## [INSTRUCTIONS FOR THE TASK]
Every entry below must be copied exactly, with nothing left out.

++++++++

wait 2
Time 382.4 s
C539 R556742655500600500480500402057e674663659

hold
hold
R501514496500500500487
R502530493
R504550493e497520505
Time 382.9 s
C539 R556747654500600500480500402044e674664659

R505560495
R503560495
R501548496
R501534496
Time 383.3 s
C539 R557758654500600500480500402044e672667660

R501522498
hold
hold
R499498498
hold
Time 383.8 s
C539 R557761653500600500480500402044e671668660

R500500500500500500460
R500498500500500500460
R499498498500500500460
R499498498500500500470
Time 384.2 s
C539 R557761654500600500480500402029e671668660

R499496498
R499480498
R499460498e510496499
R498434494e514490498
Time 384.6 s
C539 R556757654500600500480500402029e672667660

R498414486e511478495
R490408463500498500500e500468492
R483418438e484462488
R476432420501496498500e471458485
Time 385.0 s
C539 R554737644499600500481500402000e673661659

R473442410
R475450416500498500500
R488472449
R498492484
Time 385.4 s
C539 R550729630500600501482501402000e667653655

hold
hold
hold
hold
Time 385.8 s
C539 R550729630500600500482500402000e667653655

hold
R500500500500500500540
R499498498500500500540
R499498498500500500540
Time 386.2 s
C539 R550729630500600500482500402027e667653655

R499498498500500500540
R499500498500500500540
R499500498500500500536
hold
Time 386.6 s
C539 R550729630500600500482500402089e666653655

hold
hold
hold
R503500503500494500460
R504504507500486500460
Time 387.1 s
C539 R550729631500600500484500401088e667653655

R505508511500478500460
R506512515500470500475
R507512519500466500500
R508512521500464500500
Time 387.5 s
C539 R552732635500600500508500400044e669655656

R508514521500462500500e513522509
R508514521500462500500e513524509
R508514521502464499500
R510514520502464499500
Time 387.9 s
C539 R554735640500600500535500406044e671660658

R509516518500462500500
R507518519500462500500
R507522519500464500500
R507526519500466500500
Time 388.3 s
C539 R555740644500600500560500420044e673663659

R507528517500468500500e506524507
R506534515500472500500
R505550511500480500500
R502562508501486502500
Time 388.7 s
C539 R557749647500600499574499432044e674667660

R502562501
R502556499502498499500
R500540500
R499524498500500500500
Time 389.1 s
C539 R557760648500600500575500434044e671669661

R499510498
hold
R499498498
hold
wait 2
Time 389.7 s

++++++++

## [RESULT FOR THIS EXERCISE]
wait 2
Time 382.4 s
C539 R556742655500600500480500402057e674663659

hold
hold
R501514496500500500487
R502530493
R504550493e497520505
Time 382.9 s
C539 R556747654500600500480500402044e674664659

R505560495
R503560495
R501548496
R501534496
Time 383.3 s
C539 R557758654500600500480500402044e672667660

R501522498
hold
hold
R499498498
hold
Time 383.8 s
C539 R557761653500600500480500402044e671668660

R500500500500500500460
R500498500500500500460
R499498498500500500460
R499498498500500500470
Time 384.2 s
C539 R557761654500600500480500402029e671668660

R499496498
R499480498
R499460498e510496499
R498434494e514490498
Time 384.6 s
C539 R556757654500600500480500402029e672667660

R498414486e511478495
R490408463500498500500e500468492
R483418438e484462488
R476432420501496498500e471458485
Time 385.0 s
C539 R554737644499600500481500402000e673661659

R473442410
R475450416500498500500
R488472449
R498492484
Time 385.4 s
C539 R550729630500600501482501402000e667653655

hold
hold
hold
hold
Time 385.8 s
C539 R550729630500600500482500402000e667653655

hold
R500500500500500500540
R499498498500500500540
R499498498500500500540
Time 386.2 s
C539 R550729630500600500482500402027e667653655

R499498498500500500540
R499500498500500500540
R499500498500500500536
hold
Time 386.6 s
C539 R550729630500600500482500402089e666653655

hold
hold
hold
R503500503500494500460
R504504507500486500460
Time 387.1 s
C539 R550729631500600500484500401088e667653655

R505508511500478500460
R506512515500470500475
R507512519500466500500
R508512521500464500500
Time 387.5 s
C539 R552732635500600500508500400044e669655656

R508514521500462500500e513522509
R508514521500462500500e513524509
R508514521502464499500
R510514520502464499500
Time 387.9 s
C539 R554735640500600500535500406044e671660658

R509516518500462500500
R507518519500462500500
R507522519500464500500
R507526519500466500500
Time 388.3 s
C539 R555740644500600500560500420044e673663659

R507528517500468500500e506524507
R506534515500472500500
R505550511500480500500
R502562508501486502500
Time 388.7 s
C539 R557749647500600499574499432044e674667660

R502562501
R502556499502498499500
R500540500
R499524498500500500500
Time 389.1 s
C539 R557760648500600500575500434044e671669661

R499510498
hold
R499498498
hold
wait 2
Time 389.7 s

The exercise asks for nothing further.